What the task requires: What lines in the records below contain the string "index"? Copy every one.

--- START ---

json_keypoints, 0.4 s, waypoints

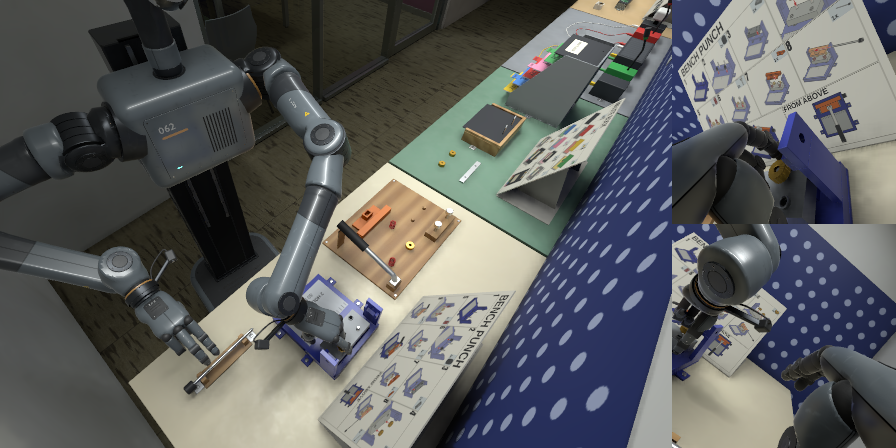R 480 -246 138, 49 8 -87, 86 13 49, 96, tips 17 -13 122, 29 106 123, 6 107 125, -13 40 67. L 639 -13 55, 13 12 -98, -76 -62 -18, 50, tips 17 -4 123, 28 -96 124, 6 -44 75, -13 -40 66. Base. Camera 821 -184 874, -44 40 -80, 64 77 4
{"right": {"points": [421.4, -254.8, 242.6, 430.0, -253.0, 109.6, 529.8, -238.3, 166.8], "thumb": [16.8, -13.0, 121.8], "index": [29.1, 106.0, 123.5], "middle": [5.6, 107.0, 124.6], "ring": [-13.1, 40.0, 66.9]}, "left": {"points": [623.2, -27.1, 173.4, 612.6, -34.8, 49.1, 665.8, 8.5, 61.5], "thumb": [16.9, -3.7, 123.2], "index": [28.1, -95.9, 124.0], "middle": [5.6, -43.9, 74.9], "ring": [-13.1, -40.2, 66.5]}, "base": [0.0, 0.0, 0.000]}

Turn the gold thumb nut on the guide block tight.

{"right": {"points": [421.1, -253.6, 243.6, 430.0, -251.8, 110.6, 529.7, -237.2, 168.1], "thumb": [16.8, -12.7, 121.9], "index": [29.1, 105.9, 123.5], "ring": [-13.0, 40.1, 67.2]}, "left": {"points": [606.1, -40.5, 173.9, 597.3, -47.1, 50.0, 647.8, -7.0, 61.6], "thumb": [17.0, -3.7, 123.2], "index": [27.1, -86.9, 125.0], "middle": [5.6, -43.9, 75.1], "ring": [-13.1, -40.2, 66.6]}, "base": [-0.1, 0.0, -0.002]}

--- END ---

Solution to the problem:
{"right": {"points": [421.4, -254.8, 242.6, 430.0, -253.0, 109.6, 529.8, -238.3, 166.8], "thumb": [16.8, -13.0, 121.8], "index": [29.1, 106.0, 123.5], "middle": [5.6, 107.0, 124.6], "ring": [-13.1, 40.0, 66.9]}, "left": {"points": [623.2, -27.1, 173.4, 612.6, -34.8, 49.1, 665.8, 8.5, 61.5], "thumb": [16.9, -3.7, 123.2], "index": [28.1, -95.9, 124.0], "middle": [5.6, -43.9, 74.9], "ring": [-13.1, -40.2, 66.5]}, "base": [0.0, 0.0, 0.000]}
{"right": {"points": [421.1, -253.6, 243.6, 430.0, -251.8, 110.6, 529.7, -237.2, 168.1], "thumb": [16.8, -12.7, 121.9], "index": [29.1, 105.9, 123.5], "ring": [-13.0, 40.1, 67.2]}, "left": {"points": [606.1, -40.5, 173.9, 597.3, -47.1, 50.0, 647.8, -7.0, 61.6], "thumb": [17.0, -3.7, 123.2], "index": [27.1, -86.9, 125.0], "middle": [5.6, -43.9, 75.1], "ring": [-13.1, -40.2, 66.6]}, "base": [-0.1, 0.0, -0.002]}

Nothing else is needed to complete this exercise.